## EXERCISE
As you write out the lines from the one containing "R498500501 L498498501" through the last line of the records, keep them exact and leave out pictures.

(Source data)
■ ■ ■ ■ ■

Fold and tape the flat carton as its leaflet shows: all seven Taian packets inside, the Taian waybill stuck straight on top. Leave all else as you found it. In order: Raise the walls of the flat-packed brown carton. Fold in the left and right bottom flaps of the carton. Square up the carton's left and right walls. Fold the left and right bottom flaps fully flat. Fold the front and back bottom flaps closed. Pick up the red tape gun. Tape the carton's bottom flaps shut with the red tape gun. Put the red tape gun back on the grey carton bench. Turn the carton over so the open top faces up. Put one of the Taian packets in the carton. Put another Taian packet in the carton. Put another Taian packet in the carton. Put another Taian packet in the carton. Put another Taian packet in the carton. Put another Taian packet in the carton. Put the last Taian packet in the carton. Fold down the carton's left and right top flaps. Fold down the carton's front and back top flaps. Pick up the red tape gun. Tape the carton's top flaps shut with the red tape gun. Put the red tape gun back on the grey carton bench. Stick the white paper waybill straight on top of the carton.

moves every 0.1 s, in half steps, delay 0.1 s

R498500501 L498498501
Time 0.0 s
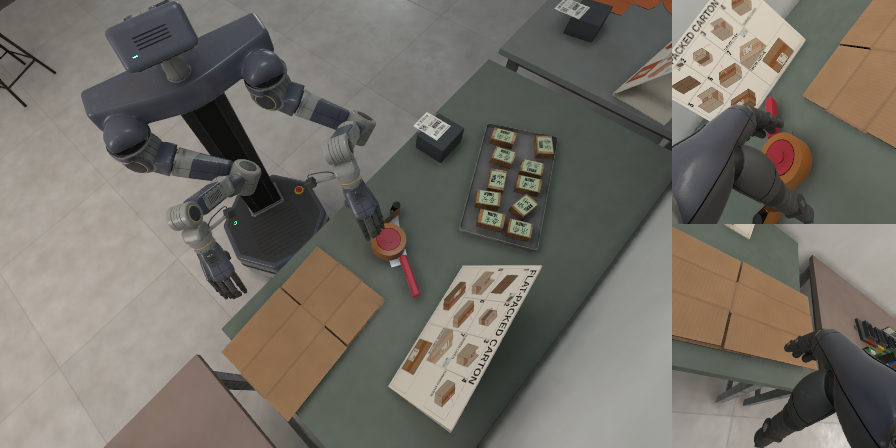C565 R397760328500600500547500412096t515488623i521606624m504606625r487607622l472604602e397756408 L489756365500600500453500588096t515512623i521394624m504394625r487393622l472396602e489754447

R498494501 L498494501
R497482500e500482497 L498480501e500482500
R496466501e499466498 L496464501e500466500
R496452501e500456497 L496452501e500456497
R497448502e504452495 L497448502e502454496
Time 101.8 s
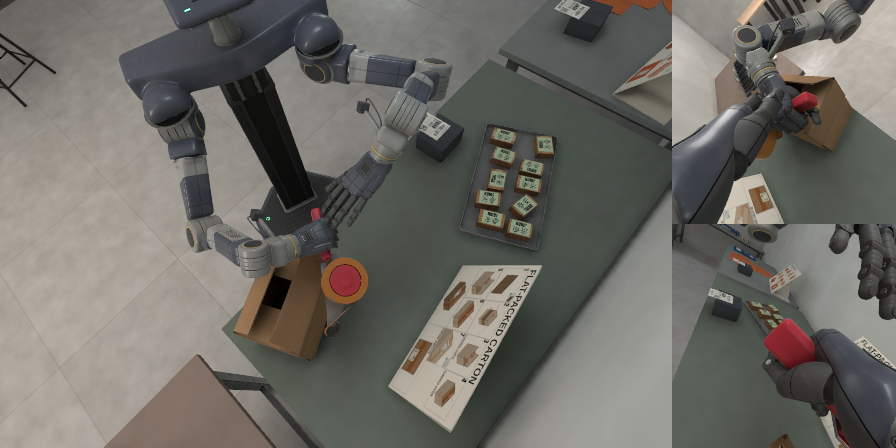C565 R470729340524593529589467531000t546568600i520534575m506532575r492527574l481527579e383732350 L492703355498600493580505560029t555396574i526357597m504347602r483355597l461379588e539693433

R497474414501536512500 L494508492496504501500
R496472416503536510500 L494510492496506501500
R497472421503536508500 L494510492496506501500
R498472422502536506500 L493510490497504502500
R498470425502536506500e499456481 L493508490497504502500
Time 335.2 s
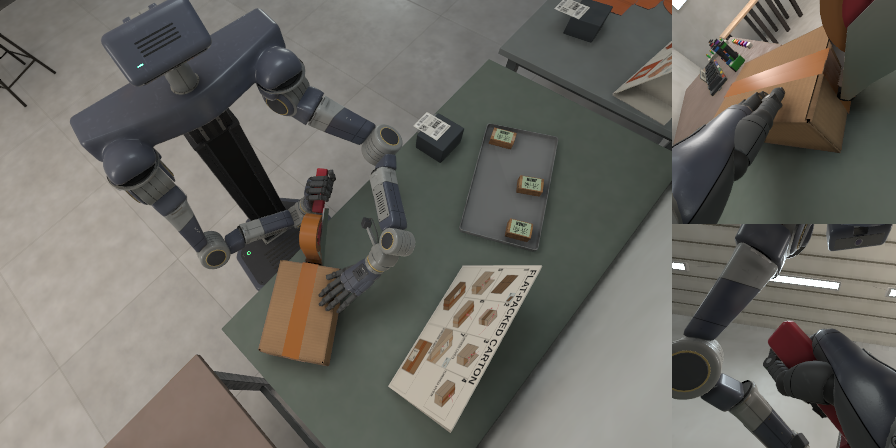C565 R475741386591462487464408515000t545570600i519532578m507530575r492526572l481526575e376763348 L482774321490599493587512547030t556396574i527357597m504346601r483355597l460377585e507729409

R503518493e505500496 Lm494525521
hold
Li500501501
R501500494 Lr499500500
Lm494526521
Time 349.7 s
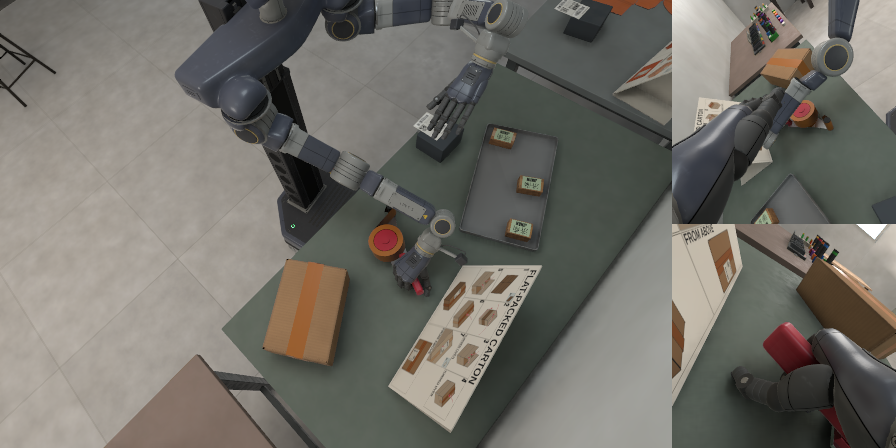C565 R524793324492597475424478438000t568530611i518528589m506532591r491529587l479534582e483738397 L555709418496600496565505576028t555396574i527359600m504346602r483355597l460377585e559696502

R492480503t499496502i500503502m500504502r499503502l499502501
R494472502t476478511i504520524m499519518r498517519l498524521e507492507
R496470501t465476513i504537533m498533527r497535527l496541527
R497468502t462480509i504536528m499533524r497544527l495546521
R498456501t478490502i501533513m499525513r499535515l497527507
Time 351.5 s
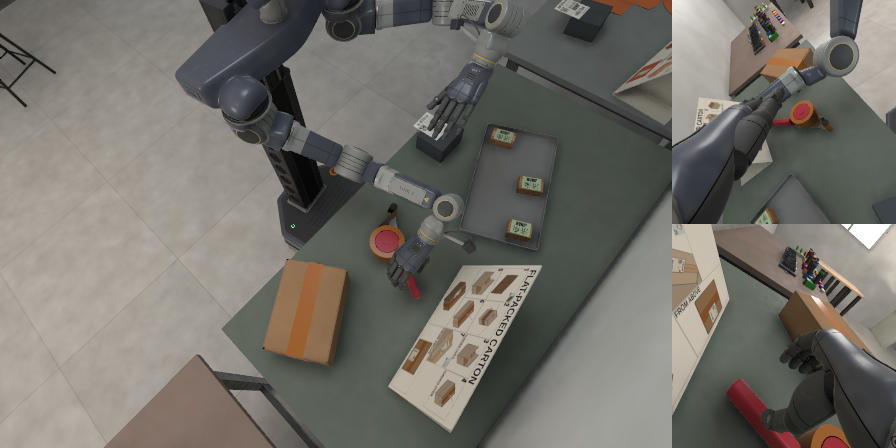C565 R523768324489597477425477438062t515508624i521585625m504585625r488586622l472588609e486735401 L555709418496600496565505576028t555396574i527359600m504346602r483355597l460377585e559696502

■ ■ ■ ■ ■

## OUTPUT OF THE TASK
R498500501 L498498501
Time 0.0 s
C565 R397760328500600500547500412096t515488623i521606624m504606625r487607622l472604602e397756408 L489756365500600500453500588096t515512623i521394624m504394625r487393622l472396602e489754447

R498494501 L498494501
R497482500e500482497 L498480501e500482500
R496466501e499466498 L496464501e500466500
R496452501e500456497 L496452501e500456497
R497448502e504452495 L497448502e502454496
Time 101.8 s
C565 R470729340524593529589467531000t546568600i520534575m506532575r492527574l481527579e383732350 L492703355498600493580505560029t555396574i526357597m504347602r483355597l461379588e539693433

R497474414501536512500 L494508492496504501500
R496472416503536510500 L494510492496506501500
R497472421503536508500 L494510492496506501500
R498472422502536506500 L493510490497504502500
R498470425502536506500e499456481 L493508490497504502500
Time 335.2 s
C565 R475741386591462487464408515000t545570600i519532578m507530575r492526572l481526575e376763348 L482774321490599493587512547030t556396574i527357597m504346601r483355597l460377585e507729409

R503518493e505500496 Lm494525521
hold
Li500501501
R501500494 Lr499500500
Lm494526521
Time 349.7 s
C565 R524793324492597475424478438000t568530611i518528589m506532591r491529587l479534582e483738397 L555709418496600496565505576028t555396574i527359600m504346602r483355597l460377585e559696502

R492480503t499496502i500503502m500504502r499503502l499502501
R494472502t476478511i504520524m499519518r498517519l498524521e507492507
R496470501t465476513i504537533m498533527r497535527l496541527
R497468502t462480509i504536528m499533524r497544527l495546521
R498456501t478490502i501533513m499525513r499535515l497527507
Time 351.5 s
C565 R523768324489597477425477438062t515508624i521585625m504585625r488586622l472588609e486735401 L555709418496600496565505576028t555396574i527359600m504346602r483355597l460377585e559696502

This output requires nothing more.